Fetch complete text content from URLs or PDFs. Auto-detects format and extracts all text.

## Input

- `target`: URL string, base64-encoded PDF, Note ID, or Collection ID (uses first item's `content` as URL)

## Output

Success (`status: "success"`):
- `value`: JSON string with:
  - `text`: Full extracted text
  - `format`: `"pdf"` | `"html"` | `"markdown"` | `"text"`
  - `metadata`: Source URL and format-specific metadata
  - `page_count`: Number of pages (PDF only)
  - `char_count`: Total character count

Failure (`status: "failed"`):
- `reason`: Error description

## Behavior

- Auto-detects format from content
- Extracts complete text without filtering
- For Collections: extracts first Note's content field as URL

## Planning Notes

- Use when you have a specific URL and want complete content
- Use `search-web` when searching for information (returns filtered excerpts)
- For structured search results, extract URLs first with `project`

## Examples

```json
{"type":"fetch-text","target":"https://arxiv.org/pdf/1706.03762.pdf","out":"$paper_text"}
{"type":"project","target":"$papers","fields":["metadata.uri"],"out":"$urls"}
{"type":"fetch-text","target":"$urls","out":"$paper_text"}
```

Overview

This skill fetch-text extracts the complete textual content from a URL or a base64-encoded PDF and returns structured metadata.
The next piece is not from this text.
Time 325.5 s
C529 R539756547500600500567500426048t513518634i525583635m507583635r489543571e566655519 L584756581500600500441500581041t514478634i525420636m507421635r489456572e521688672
It auto-detects the source format (PDF, HTML, Markdown, or plain text) and supports Collection inputs by using the first item's content as the target URL. The output includes full text, format, page and character counts, and source metadata for reliable downstream processing.

How this skill works

Provide a target that is a URL, a base64 PDF, a Note ID, or a Collection ID. The skill inspects the input, auto-detects the content format, downloads or decodes the resource, and extracts all readable text without filtering. For Collections it reads the first note’s content field as the URL and then proceeds with extraction, returning JSON with text, format, metadata, page_count (PDF), and char_count.

When to use it

  • You have a specific URL or a base64 PDF and need the complete unfiltered text.
  • You need to ingest full documents for NLP tasks (summarization, indexing, entity extraction).
  • You want accurate format detection across PDF/HTML/Markdown/TXT inputs.
  • You receive a Collection ID and need to extract its first item’s content as the source.

Best practices

  • Pass a canonical URL or direct base64 PDF to avoid redirects and partial captures.
  • For collections, ensure the first item’s content is the intended URL or file reference.
  • If PDFs are large, expect longer extraction time and consider paginated processing on downstream tasks.
  • Validate returned metadata.uri and format before downstream processing to handle unexpected content types.
  • Use this skill when you require complete text; use a search-oriented skill when you only need snippets or ranked passages.

Example use cases

  • Extract full text from academic PDFs (arXiv, publisher PDFs) for corpus creation.
  • Scrape entire web articles or documentation pages for indexing or offline analysis.
  • Ingest legal or compliance documents as base64 PDFs to feed an NLP pipeline for entity and clause extraction.
  • Process a Collection of notes by pointing to the Collection ID to automatically use its first item’s link as the extraction target.
  • Convert Markdown or plain text files hosted at a URL into a single text payload for summarization.

FAQ

What input types are supported?

Supported inputs: HTTP/HTTPS URLs, base64-encoded PDFs, Note IDs, and Collection IDs (it will use the collection’s first item as the source).

How does it report failures?

On failure the skill returns status: "failed" with a concise reason field describing the error (download, decode, or extraction issue).